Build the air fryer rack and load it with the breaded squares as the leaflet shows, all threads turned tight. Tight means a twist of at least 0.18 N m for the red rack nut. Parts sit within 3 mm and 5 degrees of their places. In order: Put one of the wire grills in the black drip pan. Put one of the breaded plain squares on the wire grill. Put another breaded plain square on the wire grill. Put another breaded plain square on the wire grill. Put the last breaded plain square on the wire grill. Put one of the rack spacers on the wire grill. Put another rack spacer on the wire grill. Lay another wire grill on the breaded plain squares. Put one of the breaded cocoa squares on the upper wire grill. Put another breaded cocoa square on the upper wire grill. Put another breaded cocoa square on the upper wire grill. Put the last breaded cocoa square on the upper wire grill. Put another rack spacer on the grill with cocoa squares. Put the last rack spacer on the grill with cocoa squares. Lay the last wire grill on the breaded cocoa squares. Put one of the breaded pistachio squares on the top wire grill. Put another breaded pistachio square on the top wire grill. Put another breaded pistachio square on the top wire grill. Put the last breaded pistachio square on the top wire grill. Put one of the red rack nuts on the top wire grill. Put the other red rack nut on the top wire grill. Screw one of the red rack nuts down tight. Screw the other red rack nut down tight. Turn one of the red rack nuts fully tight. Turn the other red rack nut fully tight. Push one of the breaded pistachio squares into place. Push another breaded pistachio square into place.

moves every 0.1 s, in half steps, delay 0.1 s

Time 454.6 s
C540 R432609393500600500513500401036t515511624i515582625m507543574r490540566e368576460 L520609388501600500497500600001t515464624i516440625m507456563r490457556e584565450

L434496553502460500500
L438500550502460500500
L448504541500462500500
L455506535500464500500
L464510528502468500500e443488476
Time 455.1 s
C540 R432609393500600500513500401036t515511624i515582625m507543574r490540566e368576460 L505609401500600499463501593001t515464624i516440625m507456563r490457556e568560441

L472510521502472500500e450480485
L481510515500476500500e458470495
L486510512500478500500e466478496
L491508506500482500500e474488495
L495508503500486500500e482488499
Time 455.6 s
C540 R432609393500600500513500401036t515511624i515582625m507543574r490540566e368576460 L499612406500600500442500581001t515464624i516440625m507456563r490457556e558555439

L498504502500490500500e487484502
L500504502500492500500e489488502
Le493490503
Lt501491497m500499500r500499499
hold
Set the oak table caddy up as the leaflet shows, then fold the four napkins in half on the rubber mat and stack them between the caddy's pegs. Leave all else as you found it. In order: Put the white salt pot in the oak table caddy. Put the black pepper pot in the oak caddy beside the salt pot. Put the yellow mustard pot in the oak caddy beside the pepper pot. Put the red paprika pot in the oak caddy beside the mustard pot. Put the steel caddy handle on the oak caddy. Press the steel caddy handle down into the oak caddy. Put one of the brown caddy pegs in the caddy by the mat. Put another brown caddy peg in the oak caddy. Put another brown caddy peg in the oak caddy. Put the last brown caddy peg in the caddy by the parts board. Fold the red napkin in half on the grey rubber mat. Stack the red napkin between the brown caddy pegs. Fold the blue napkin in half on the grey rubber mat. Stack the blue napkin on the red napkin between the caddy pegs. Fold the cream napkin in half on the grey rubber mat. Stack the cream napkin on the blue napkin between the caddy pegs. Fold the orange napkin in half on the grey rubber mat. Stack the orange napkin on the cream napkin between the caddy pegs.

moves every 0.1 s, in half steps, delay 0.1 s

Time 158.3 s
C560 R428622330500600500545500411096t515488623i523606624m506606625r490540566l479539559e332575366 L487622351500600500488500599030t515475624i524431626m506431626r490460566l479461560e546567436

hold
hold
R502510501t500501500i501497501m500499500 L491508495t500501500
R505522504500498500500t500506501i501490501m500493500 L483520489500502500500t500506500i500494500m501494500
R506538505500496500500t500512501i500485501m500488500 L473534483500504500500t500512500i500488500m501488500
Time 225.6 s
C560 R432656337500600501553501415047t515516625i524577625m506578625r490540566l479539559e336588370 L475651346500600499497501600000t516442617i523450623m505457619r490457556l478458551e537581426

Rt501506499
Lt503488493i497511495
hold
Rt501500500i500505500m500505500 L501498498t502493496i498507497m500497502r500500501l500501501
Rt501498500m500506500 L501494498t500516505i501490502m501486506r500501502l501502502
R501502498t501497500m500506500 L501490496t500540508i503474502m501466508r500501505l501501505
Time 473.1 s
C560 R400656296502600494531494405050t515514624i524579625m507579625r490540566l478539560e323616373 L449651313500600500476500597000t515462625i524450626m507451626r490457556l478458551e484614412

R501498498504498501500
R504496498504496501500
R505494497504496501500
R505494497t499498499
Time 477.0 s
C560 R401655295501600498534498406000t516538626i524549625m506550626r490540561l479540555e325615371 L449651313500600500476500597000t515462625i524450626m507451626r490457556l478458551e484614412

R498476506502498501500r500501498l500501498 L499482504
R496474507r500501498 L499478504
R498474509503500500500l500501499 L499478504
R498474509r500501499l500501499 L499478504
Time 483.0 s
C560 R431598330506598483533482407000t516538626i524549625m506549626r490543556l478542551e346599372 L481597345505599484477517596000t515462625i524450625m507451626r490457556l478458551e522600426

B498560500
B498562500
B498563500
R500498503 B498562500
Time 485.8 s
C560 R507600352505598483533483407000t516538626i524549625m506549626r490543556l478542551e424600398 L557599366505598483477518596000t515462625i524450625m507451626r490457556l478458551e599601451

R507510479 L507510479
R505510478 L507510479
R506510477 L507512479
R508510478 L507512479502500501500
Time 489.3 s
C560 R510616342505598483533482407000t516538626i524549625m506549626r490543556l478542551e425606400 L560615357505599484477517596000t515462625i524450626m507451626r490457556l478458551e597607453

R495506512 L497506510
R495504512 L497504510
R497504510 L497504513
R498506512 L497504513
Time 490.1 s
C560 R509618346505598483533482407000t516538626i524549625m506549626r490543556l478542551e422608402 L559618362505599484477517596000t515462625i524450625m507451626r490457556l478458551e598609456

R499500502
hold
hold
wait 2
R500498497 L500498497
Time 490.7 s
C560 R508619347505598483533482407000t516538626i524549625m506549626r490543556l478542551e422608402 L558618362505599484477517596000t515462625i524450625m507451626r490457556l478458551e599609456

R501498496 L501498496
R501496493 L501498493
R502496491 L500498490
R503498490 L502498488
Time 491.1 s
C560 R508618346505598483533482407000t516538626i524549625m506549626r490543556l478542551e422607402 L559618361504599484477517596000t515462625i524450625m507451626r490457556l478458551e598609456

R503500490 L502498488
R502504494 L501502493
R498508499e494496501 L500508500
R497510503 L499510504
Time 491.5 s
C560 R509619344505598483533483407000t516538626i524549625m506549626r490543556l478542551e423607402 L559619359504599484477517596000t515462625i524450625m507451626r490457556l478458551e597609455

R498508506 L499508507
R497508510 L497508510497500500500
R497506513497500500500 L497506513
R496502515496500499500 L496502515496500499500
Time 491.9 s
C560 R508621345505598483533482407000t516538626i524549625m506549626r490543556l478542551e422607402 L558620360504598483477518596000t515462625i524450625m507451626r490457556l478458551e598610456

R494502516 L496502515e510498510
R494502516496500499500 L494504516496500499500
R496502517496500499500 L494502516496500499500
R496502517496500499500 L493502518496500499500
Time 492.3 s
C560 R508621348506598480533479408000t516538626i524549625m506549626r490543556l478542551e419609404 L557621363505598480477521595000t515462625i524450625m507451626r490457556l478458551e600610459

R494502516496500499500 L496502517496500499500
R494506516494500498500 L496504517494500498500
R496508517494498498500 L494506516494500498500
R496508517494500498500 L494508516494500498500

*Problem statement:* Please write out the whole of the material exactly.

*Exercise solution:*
Build the air fryer rack and load it with the breaded squares as the leaflet shows, all threads turned tight. Tight means a twist of at least 0.18 N m for the red rack nut. Parts sit within 3 mm and 5 degrees of their places. In order: Put one of the wire grills in the black drip pan. Put one of the breaded plain squares on the wire grill. Put another breaded plain square on the wire grill. Put another breaded plain square on the wire grill. Put the last breaded plain square on the wire grill. Put one of the rack spacers on the wire grill. Put another rack spacer on the wire grill. Lay another wire grill on the breaded plain squares. Put one of the breaded cocoa squares on the upper wire grill. Put another breaded cocoa square on the upper wire grill. Put another breaded cocoa square on the upper wire grill. Put the last breaded cocoa square on the upper wire grill. Put another rack spacer on the grill with cocoa squares. Put the last rack spacer on the grill with cocoa squares. Lay the last wire grill on the breaded cocoa squares. Put one of the breaded pistachio squares on the top wire grill. Put another breaded pistachio square on the top wire grill. Put another breaded pistachio square on the top wire grill. Put the last breaded pistachio square on the top wire grill. Put one of the red rack nuts on the top wire grill. Put the other red rack nut on the top wire grill. Screw one of the red rack nuts down tight. Screw the other red rack nut down tight. Turn one of the red rack nuts fully tight. Turn the other red rack nut fully tight. Push one of the breaded pistachio squares into place. Push another breaded pistachio square into place.

moves every 0.1 s, in half steps, delay 0.1 s

Time 454.6 s
C540 R432609393500600500513500401036t515511624i515582625m507543574r490540566e368576460 L520609388501600500497500600001t515464624i516440625m507456563r490457556e584565450

L434496553502460500500
L438500550502460500500
L448504541500462500500
L455506535500464500500
L464510528502468500500e443488476
Time 455.1 s
C540 R432609393500600500513500401036t515511624i515582625m507543574r490540566e368576460 L505609401500600499463501593001t515464624i516440625m507456563r490457556e568560441

L472510521502472500500e450480485
L481510515500476500500e458470495
L486510512500478500500e466478496
L491508506500482500500e474488495
L495508503500486500500e482488499
Time 455.6 s
C540 R432609393500600500513500401036t515511624i515582625m507543574r490540566e368576460 L499612406500600500442500581001t515464624i516440625m507456563r490457556e558555439

L498504502500490500500e487484502
L500504502500492500500e489488502
Le493490503
Lt501491497m500499500r500499499
hold
Set the oak table caddy up as the leaflet shows, then fold the four napkins in half on the rubber mat and stack them between the caddy's pegs. Leave all else as you found it. In order: Put the white salt pot in the oak table caddy. Put the black pepper pot in the oak caddy beside the salt pot. Put the yellow mustard pot in the oak caddy beside the pepper pot. Put the red paprika pot in the oak caddy beside the mustard pot. Put the steel caddy handle on the oak caddy. Press the steel caddy handle down into the oak caddy. Put one of the brown caddy pegs in the caddy by the mat. Put another brown caddy peg in the oak caddy. Put another brown caddy peg in the oak caddy. Put the last brown caddy peg in the caddy by the parts board. Fold the red napkin in half on the grey rubber mat. Stack the red napkin between the brown caddy pegs. Fold the blue napkin in half on the grey rubber mat. Stack the blue napkin on the red napkin between the caddy pegs. Fold the cream napkin in half on the grey rubber mat. Stack the cream napkin on the blue napkin between the caddy pegs. Fold the orange napkin in half on the grey rubber mat. Stack the orange napkin on the cream napkin between the caddy pegs.

moves every 0.1 s, in half steps, delay 0.1 s

Time 158.3 s
C560 R428622330500600500545500411096t515488623i523606624m506606625r490540566l479539559e332575366 L487622351500600500488500599030t515475624i524431626m506431626r490460566l479461560e546567436

hold
hold
R502510501t500501500i501497501m500499500 L491508495t500501500
R505522504500498500500t500506501i501490501m500493500 L483520489500502500500t500506500i500494500m501494500
R506538505500496500500t500512501i500485501m500488500 L473534483500504500500t500512500i500488500m501488500
Time 225.6 s
C560 R432656337500600501553501415047t515516625i524577625m506578625r490540566l479539559e336588370 L475651346500600499497501600000t516442617i523450623m505457619r490457556l478458551e537581426

Rt501506499
Lt503488493i497511495
hold
Rt501500500i500505500m500505500 L501498498t502493496i498507497m500497502r500500501l500501501
Rt501498500m500506500 L501494498t500516505i501490502m501486506r500501502l501502502
R501502498t501497500m500506500 L501490496t500540508i503474502m501466508r500501505l501501505
Time 473.1 s
C560 R400656296502600494531494405050t515514624i524579625m507579625r490540566l478539560e323616373 L449651313500600500476500597000t515462625i524450626m507451626r490457556l478458551e484614412

R501498498504498501500
R504496498504496501500
R505494497504496501500
R505494497t499498499
Time 477.0 s
C560 R401655295501600498534498406000t516538626i524549625m506550626r490540561l479540555e325615371 L449651313500600500476500597000t515462625i524450626m507451626r490457556l478458551e484614412

R498476506502498501500r500501498l500501498 L499482504
R496474507r500501498 L499478504
R498474509503500500500l500501499 L499478504
R498474509r500501499l500501499 L499478504
Time 483.0 s
C560 R431598330506598483533482407000t516538626i524549625m506549626r490543556l478542551e346599372 L481597345505599484477517596000t515462625i524450625m507451626r490457556l478458551e522600426

B498560500
B498562500
B498563500
R500498503 B498562500
Time 485.8 s
C560 R507600352505598483533483407000t516538626i524549625m506549626r490543556l478542551e424600398 L557599366505598483477518596000t515462625i524450625m507451626r490457556l478458551e599601451

R507510479 L507510479
R505510478 L507510479
R506510477 L507512479
R508510478 L507512479502500501500
Time 489.3 s
C560 R510616342505598483533482407000t516538626i524549625m506549626r490543556l478542551e425606400 L560615357505599484477517596000t515462625i524450626m507451626r490457556l478458551e597607453

R495506512 L497506510
R495504512 L497504510
R497504510 L497504513
R498506512 L497504513
Time 490.1 s
C560 R509618346505598483533482407000t516538626i524549625m506549626r490543556l478542551e422608402 L559618362505599484477517596000t515462625i524450625m507451626r490457556l478458551e598609456

R499500502
hold
hold
wait 2
R500498497 L500498497
Time 490.7 s
C560 R508619347505598483533482407000t516538626i524549625m506549626r490543556l478542551e422608402 L558618362505599484477517596000t515462625i524450625m507451626r490457556l478458551e599609456

R501498496 L501498496
R501496493 L501498493
R502496491 L500498490
R503498490 L502498488
Time 491.1 s
C560 R508618346505598483533482407000t516538626i524549625m506549626r490543556l478542551e422607402 L559618361504599484477517596000t515462625i524450625m507451626r490457556l478458551e598609456

R503500490 L502498488
R502504494 L501502493
R498508499e494496501 L500508500
R497510503 L499510504
Time 491.5 s
C560 R509619344505598483533483407000t516538626i524549625m506549626r490543556l478542551e423607402 L559619359504599484477517596000t515462625i524450625m507451626r490457556l478458551e597609455

R498508506 L499508507
R497508510 L497508510497500500500
R497506513497500500500 L497506513
R496502515496500499500 L496502515496500499500
Time 491.9 s
C560 R508621345505598483533482407000t516538626i524549625m506549626r490543556l478542551e422607402 L558620360504598483477518596000t515462625i524450625m507451626r490457556l478458551e598610456

R494502516 L496502515e510498510
R494502516496500499500 L494504516496500499500
R496502517496500499500 L494502516496500499500
R496502517496500499500 L493502518496500499500
Time 492.3 s
C560 R508621348506598480533479408000t516538626i524549625m506549626r490543556l478542551e419609404 L557621363505598480477521595000t515462625i524450625m507451626r490457556l478458551e600610459

R494502516496500499500 L496502517496500499500
R494506516494500498500 L496504517494500498500
R496508517494498498500 L494506516494500498500
R496508517494500498500 L494508516494500498500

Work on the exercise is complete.